As for the specific question about normalization of devicance, .... it is an interesting question! not least because I think it cuts both ways.

In the standard formulation, as rules get broken over and over, the fact that such breaking of such rules creates a cumulative deviation from the legally required standard of care receives less and less attention. In other words, negligence is gradually accepted as okay. So this certainly would not "mitigate" against the legal arguments for finding the airline to have some legal responsibility.

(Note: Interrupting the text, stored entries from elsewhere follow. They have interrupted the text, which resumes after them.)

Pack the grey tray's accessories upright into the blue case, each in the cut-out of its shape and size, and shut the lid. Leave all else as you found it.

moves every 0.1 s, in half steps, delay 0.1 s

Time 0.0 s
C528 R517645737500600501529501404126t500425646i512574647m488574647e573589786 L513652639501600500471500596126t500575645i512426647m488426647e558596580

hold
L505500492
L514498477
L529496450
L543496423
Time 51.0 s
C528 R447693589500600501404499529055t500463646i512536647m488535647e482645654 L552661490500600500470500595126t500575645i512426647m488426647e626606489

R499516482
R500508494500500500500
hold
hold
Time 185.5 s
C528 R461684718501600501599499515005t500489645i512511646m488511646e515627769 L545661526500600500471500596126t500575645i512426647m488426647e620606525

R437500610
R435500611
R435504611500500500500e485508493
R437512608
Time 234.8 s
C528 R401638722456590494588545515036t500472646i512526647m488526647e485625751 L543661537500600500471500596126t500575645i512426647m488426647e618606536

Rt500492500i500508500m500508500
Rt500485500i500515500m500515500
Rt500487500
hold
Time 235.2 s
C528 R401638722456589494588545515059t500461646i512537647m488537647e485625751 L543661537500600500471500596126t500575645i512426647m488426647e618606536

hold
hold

But on the other hand.... do you recall the scene in which the courtroom attorney, famously portrayed by Tom Cruise, confronts the Git-mo Commanding Officer, portrayed also famously by Jack Nicholson, in the Hollywood film, "A Few Good Men."? Attorney Caffee is trying to get Colonel Jessup to reveal that the Colonel had given an illegal order (which had resulted in severe hazing of a servicemember leading, in conjunction with his medical conditon, to that soldier's death). Counsel cannot ask the Colonel directly. So Counsel asks the Colonel if sometimes, when he gives the soldiers under his command an order, they might shrug it off, saying things like "the Old Man doesn't really mean it" or "he is just giving the order for show, we don't have to do anything about it". And the Colonel slams the question down hard, testifying emphatically that his orders are always, unfailingly, taken as direct orders that must be obeyed. (Anyone who recalls the film knows the rest.)

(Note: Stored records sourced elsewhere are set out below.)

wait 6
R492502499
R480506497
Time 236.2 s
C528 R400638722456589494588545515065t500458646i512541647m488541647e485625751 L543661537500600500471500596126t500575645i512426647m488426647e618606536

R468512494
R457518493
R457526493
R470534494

Was the PSA policy really that strident of an order? I have my doubts, and as I said, I'm anticipating - with more than just lawyerly interest, after all, this accident seems to me to be a watershed event in the evolution of the NAS with severe consequences for years to come - PSA's able and motivated legal counsel will have much to say.

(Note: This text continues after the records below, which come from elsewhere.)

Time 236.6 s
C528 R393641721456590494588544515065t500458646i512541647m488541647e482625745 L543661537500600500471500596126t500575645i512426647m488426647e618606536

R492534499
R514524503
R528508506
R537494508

I'm pretty frequently amazed, even after a dozen years, at the knowledge many forum community people have about particular aviation accidents stretching back decades. I wonder, are there examples where the legal system tried to blame pilots, but not for making any error as such, and also amid such a wealth of almost incomprehensibly negligent factors in the structure and operation of the airspace, and the operation of military aircraft in that airspace? (If this is too strong for some readers, my reason is this is a pilot's forum, and so when I see that someone is parking a big bus with a banner reading "throw 'em under here" I think it's okay to sound off.)